Yo no sé de historia, pero sé lo que recuerdo y lo que recuerdo es esto:
Yo en el s. XVI ya era hombre. Vivía –a veces en mi sueño la veo- en una austera cabaña sin espejos. Por eso, mi rostro en mi memoria siempre resulta algo difuso, marcado por los tenues pliegues de las aguas del lago, a cuyos pies se abrían los pasadizos secretos de mi frondoso palacio donde, por suelo, tenía agreste, húmeda y mohosa roca; por todo ornamento, ciento un árbol; en mis aposentos, apenas algo más que un camastro. Allí, mi lago –pequeño, cristalino, silencioso como el alma que reposa- respiraba con el latido de las truchas: continuo, monótono, despacio.

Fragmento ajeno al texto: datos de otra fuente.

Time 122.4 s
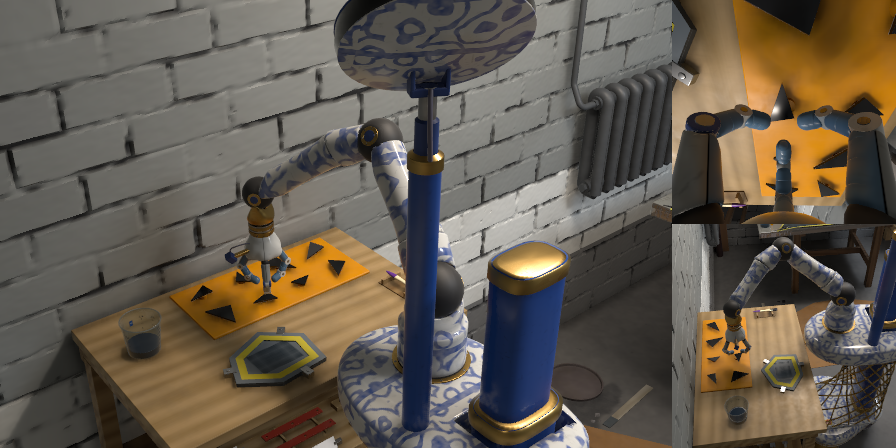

En aquel entonces, las fronteras de Europa para mí eran meras verjas de jardines infinitos. A ellos brindaba visitas de pleitesía cada cierto tiempo: bien fuese, impuesto por las necesidades de la supervivencia, para practicar el burdo trueque (mi mujer, que ahora duerme, a menudo me cuenta como, a media noche, nombro medidas antiguas y raros latines, como regateo con pieles, resinas y confituras por vestidos y camisas); bien para ejercer, al arribo de un mensaje cifrado requiriendo unos servicios, mi extraño oficio (extraño y de origen tan desconocido que nunca generó escuela), pues, en un mundo de miradas imprecisas, yo cazaba las oscuras esencias de los hombres.

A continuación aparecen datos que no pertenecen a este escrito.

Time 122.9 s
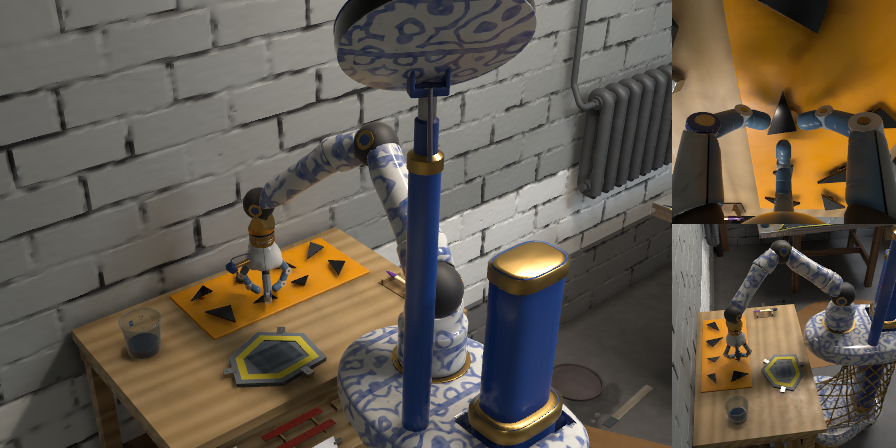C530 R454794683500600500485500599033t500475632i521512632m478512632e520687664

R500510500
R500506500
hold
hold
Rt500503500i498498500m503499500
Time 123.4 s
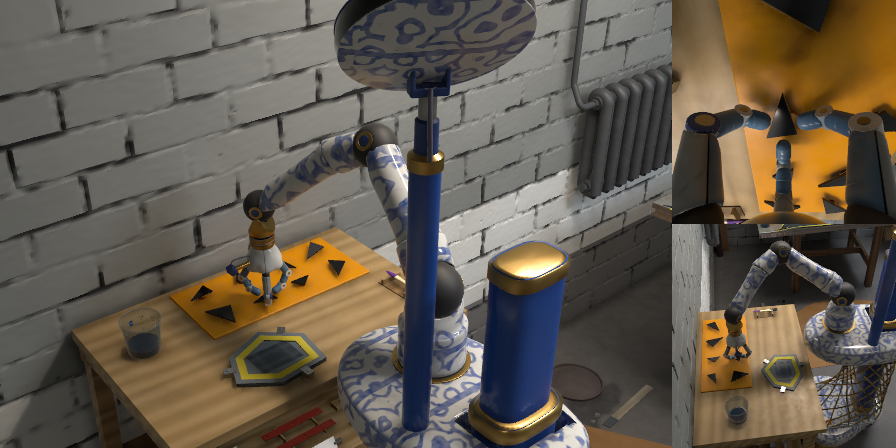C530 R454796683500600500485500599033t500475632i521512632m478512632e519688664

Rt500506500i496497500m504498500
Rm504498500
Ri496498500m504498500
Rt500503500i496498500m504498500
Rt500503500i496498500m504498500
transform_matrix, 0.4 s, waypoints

Por la gracia de mi don, yo habría podido ser, como aquellos para quienes trabajaba, un prohombre, amasar inmensas fortunas, financiar descubrimientos e inventos de la época... Pero nunca mis deseos abrigaron grandes ambiciones, que yo recuerde, o al menos ambiciones relacionadas con la acumulación de poder y de capital, santos patrones de nuestra actual economía, y siempre me conformé con una vida solitaria, casi ermitaña, que se mantuvo en sano equilibrio entre el hermetismo y la reflexión y las mundanales experiencias urbanas y cortesanas.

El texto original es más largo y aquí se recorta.